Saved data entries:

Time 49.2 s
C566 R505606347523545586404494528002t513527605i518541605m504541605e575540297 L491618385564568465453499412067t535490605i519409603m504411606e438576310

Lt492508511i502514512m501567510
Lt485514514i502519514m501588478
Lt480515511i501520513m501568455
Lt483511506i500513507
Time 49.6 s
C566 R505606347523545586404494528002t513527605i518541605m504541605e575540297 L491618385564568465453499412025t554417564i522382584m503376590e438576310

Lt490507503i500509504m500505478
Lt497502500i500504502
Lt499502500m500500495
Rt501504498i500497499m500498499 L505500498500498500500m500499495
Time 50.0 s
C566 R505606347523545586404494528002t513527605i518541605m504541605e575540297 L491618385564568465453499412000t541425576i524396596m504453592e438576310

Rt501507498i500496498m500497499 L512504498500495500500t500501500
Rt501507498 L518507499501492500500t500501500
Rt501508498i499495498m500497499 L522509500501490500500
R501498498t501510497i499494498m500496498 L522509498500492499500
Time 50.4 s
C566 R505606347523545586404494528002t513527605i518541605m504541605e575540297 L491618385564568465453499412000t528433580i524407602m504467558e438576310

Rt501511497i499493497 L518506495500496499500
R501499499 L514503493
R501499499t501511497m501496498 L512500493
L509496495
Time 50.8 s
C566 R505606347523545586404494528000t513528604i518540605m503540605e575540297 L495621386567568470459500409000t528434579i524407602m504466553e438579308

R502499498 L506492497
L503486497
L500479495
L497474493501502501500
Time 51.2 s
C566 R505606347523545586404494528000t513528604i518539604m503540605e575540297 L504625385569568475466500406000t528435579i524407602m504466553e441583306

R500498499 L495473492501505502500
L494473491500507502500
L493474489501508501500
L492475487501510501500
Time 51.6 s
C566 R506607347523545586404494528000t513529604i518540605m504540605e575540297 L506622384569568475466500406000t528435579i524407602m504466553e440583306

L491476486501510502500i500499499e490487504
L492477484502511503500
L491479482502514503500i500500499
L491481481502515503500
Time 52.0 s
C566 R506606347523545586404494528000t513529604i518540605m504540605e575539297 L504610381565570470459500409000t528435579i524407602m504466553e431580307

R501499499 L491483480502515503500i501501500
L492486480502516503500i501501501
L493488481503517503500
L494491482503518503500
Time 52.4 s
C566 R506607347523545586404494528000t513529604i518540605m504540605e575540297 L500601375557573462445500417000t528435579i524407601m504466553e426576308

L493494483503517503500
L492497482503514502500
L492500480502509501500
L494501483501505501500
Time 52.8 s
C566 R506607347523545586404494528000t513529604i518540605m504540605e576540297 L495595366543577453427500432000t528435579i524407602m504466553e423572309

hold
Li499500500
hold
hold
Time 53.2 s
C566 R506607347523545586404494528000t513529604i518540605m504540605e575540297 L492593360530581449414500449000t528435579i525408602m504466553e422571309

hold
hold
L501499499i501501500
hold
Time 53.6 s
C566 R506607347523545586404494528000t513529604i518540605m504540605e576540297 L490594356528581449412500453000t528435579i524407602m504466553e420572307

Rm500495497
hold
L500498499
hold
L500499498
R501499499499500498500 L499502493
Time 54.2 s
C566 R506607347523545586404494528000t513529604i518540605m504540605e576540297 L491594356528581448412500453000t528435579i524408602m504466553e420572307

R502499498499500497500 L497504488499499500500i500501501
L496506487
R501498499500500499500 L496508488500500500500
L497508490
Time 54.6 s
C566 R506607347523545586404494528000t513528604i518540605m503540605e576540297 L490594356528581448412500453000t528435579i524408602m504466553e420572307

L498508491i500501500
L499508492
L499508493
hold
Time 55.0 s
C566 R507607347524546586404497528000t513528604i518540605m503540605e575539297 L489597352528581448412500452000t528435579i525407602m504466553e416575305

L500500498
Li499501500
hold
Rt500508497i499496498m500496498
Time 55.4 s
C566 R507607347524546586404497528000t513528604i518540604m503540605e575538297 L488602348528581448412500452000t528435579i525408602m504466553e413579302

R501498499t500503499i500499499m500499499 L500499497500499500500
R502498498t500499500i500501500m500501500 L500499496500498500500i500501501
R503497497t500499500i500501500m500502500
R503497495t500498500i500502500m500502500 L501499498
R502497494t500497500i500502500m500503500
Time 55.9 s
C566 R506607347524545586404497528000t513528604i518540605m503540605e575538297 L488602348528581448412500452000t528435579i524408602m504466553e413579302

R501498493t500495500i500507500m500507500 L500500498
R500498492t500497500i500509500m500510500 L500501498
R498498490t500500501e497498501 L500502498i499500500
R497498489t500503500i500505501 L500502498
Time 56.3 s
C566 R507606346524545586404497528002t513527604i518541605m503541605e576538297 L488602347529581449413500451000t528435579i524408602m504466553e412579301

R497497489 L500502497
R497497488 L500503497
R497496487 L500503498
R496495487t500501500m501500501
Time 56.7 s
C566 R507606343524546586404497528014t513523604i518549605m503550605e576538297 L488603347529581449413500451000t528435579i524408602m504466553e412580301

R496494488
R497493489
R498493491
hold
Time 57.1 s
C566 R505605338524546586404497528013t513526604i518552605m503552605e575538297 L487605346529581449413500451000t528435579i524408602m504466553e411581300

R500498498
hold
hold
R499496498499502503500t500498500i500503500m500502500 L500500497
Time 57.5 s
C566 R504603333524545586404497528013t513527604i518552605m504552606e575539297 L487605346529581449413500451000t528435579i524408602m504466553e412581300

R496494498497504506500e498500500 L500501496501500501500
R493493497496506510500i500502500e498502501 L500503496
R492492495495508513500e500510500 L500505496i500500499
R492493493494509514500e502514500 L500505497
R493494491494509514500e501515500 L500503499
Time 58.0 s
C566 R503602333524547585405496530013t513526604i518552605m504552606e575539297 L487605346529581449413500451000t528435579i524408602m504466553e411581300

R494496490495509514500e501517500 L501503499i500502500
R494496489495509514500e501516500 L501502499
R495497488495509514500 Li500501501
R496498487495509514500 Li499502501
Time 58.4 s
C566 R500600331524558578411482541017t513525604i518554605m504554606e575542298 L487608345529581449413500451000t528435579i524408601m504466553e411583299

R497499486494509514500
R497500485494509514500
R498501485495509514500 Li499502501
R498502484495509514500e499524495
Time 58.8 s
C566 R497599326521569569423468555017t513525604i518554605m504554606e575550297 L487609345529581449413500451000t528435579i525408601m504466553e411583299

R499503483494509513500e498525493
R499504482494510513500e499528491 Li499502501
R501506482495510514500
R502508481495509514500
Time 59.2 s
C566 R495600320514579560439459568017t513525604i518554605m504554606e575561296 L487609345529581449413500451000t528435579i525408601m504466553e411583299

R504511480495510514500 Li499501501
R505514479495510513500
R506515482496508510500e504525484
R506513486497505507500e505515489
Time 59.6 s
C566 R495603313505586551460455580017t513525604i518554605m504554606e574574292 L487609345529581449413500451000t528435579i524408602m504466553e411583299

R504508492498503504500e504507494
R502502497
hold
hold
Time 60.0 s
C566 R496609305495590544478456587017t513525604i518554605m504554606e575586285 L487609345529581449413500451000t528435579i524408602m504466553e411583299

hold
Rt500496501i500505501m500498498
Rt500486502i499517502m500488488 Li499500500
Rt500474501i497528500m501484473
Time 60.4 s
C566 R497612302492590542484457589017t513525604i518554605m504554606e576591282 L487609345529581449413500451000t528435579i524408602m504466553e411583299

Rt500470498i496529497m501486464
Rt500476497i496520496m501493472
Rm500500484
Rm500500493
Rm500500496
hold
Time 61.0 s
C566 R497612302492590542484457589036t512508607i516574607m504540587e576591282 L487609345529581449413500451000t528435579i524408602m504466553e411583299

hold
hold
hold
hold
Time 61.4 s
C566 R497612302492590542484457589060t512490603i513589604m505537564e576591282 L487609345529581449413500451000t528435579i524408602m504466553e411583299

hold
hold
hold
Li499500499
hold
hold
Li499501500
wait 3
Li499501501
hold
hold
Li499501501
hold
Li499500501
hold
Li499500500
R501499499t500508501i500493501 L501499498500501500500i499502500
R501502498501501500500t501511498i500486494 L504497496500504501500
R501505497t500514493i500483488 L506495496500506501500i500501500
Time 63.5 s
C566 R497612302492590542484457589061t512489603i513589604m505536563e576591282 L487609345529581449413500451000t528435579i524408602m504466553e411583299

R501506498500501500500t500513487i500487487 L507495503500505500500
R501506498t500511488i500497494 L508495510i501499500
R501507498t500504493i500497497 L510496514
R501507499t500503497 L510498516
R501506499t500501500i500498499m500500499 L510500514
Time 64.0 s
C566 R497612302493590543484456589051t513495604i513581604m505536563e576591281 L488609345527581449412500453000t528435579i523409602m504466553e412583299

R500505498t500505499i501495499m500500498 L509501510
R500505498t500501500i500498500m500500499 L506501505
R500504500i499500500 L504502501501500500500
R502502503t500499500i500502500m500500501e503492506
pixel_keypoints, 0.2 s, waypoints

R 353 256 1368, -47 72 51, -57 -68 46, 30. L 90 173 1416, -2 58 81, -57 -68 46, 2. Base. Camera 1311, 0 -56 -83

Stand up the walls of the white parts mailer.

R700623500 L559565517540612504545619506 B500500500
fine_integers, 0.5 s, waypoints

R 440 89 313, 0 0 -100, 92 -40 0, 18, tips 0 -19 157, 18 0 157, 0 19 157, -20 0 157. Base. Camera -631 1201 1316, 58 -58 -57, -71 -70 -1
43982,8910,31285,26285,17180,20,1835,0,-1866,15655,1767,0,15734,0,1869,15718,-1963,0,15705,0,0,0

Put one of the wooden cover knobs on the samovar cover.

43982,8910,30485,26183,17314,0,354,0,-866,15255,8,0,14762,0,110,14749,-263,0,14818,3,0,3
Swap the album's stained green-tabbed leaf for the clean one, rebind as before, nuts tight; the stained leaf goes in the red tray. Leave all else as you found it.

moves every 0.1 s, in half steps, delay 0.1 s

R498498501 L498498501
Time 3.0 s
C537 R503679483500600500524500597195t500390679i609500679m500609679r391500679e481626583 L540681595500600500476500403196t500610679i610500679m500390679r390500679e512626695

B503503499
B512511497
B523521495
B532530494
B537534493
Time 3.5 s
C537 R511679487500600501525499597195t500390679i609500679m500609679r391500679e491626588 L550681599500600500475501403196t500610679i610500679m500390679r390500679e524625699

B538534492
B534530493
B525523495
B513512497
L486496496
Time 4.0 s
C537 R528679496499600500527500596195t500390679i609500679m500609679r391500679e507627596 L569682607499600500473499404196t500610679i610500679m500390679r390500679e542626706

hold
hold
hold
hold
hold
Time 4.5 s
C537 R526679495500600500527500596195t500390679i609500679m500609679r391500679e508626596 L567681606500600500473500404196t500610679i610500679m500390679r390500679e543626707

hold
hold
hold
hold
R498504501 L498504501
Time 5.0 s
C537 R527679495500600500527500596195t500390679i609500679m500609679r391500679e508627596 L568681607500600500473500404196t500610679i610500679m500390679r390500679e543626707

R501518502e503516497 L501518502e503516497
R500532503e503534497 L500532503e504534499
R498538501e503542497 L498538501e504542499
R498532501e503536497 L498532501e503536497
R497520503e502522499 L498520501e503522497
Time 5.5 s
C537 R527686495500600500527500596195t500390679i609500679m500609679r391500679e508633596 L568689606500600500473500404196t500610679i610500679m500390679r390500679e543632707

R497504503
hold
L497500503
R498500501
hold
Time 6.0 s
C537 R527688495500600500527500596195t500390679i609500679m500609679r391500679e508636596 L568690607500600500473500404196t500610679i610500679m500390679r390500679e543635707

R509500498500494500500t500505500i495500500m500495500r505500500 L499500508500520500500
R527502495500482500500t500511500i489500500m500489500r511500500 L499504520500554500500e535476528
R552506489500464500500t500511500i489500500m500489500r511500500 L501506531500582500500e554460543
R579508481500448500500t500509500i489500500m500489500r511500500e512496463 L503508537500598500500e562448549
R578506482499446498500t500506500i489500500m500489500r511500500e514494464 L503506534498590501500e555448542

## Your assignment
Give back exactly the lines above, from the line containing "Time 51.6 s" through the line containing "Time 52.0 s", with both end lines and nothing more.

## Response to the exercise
Time 51.6 s
C566 R506607347523545586404494528000t513529604i518540605m504540605e575540297 L506622384569568475466500406000t528435579i524407602m504466553e440583306

L491476486501510502500i500499499e490487504
L492477484502511503500
L491479482502514503500i500500499
L491481481502515503500
Time 52.0 s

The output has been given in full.